TEXT
The posttranslational modification of proteins by the covalent attachment of lipids has been a relatively niche area of research, predominantly focused on bacterial pathogens. This may be due to the experimental challenges involved in the purification of these proteins and the membrane proteins that are involved in performing the modification. Lipoproteins make up a considerable proportion of secreted proteins in some bacteria and have been shown to perform a variety of functions, including cell division, cellular infrastructure, protein localization, antibiotic resistance, nutrient adsorption, and signal transduction, to name but a few. The first step in this posttranslational modification is the addition of a diacylglyceryl moiety to a conserved C-terminal cysteine residue which is catalyzed by the enzyme prolipoprotein diacylglyceryl transferase (Lgt), further characterization of which is presented in this issue of the Journal of Bacteriology by Pailler et al (6).

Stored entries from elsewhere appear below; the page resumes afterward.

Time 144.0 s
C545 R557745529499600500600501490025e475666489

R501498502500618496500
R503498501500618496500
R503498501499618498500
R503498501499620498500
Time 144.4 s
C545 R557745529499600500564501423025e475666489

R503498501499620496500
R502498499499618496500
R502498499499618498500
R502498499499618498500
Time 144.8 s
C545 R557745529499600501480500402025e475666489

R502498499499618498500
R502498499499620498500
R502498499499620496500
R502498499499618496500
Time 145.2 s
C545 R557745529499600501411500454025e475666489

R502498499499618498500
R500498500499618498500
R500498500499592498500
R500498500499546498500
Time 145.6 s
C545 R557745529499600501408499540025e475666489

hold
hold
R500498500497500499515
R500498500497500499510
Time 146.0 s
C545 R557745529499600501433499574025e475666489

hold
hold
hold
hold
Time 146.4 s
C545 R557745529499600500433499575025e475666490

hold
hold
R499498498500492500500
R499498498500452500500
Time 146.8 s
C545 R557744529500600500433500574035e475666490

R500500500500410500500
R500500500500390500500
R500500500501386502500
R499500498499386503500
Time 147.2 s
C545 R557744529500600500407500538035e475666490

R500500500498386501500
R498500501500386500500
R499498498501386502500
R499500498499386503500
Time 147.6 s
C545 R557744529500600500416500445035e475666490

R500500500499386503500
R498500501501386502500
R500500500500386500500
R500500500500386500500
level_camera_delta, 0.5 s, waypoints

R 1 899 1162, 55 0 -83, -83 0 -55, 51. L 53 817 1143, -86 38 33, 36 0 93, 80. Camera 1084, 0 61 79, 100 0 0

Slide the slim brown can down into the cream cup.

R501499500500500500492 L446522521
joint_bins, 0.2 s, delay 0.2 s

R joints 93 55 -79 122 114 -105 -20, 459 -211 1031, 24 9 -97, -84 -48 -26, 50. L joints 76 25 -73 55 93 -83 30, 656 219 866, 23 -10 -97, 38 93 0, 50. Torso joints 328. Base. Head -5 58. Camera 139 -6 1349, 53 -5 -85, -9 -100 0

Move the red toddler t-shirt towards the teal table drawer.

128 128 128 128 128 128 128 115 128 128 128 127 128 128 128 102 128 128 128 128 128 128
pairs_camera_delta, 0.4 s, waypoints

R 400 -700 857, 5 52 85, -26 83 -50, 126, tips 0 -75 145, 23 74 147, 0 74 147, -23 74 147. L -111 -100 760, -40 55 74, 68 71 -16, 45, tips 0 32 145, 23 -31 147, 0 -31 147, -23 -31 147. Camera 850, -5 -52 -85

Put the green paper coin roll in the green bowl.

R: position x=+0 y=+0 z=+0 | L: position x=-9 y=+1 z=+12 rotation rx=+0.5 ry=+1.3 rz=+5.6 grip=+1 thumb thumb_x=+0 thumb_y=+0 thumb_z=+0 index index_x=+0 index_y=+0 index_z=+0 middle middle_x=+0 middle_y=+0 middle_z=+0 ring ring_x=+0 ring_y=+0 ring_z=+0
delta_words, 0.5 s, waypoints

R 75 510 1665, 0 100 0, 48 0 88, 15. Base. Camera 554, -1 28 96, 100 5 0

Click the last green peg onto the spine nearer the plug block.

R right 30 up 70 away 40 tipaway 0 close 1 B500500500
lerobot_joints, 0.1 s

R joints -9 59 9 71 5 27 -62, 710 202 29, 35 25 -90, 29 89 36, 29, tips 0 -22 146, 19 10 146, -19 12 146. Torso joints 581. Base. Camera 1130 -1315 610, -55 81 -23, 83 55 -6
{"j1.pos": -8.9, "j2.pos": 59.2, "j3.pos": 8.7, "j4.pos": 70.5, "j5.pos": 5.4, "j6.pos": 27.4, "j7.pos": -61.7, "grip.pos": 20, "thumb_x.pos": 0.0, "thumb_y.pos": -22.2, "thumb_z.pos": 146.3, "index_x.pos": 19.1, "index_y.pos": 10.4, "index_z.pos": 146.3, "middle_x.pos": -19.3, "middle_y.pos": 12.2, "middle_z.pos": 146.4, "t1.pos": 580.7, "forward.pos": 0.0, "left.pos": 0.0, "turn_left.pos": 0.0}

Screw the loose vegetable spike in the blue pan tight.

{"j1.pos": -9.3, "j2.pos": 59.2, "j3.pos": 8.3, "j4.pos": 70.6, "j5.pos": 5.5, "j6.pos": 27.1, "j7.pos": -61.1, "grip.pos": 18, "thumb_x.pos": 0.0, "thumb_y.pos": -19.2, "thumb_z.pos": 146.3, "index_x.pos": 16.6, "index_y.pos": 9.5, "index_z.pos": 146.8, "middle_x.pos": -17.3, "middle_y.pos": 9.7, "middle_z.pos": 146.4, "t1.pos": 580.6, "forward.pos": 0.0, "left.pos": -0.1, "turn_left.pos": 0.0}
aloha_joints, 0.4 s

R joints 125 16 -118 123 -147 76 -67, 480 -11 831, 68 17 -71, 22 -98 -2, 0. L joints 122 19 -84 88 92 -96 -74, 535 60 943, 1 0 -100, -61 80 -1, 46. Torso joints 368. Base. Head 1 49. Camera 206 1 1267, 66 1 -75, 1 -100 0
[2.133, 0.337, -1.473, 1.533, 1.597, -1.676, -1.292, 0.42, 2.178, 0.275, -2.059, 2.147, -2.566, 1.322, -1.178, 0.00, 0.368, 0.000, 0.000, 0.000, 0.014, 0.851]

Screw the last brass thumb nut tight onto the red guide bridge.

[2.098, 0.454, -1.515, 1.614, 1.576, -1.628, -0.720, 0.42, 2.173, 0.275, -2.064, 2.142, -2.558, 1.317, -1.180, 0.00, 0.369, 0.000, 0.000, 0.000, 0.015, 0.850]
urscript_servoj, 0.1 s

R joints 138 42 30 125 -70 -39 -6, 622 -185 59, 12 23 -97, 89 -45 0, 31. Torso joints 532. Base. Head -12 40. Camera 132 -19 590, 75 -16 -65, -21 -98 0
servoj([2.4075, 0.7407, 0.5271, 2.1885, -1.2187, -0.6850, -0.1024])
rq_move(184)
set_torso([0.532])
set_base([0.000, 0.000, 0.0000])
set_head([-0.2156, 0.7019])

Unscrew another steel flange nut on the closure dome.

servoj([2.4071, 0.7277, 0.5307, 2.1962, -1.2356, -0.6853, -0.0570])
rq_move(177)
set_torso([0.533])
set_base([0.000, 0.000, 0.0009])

The biogenesis of lipoproteins, or the “fattening” of proteins, is a three-stage process involving the initial cysteine modification. This is then followed by the removal of a signal peptide by the lipoprotein-specific signal peptidase (LspA), leaving a new amino terminus which is further modified by the enzyme apolipoprotein N-acyltransferase (Lnt). This process was first outlined 30 years ago by Tokunaga and coworkers as a four-step pathway, with the initial transfer of a glyceryl group to the cysteine followed by the action of one or more 0-acyltransferases acylating the sn-3 and sn-2 hydroxyls of the glyceryl moiety of glycerylcysteine to form the diacylglyceryl-modified prolipoprotein (11). This model was subsequently modified following the demonstration of direct transfer of a diacylglyceryl moiety from phosphatidylglycerol to the conserved amino cysteine residue (9) and is now still largely held as the accepted pathway for lipoprotein maturation. This pathway is of major interest as there is strong evidence to suggest that the three enzymes are essential for viability in Gram-negative bacteria (1, 2, 12), with the signal peptidase being a target for the antibiotic globomycin (4).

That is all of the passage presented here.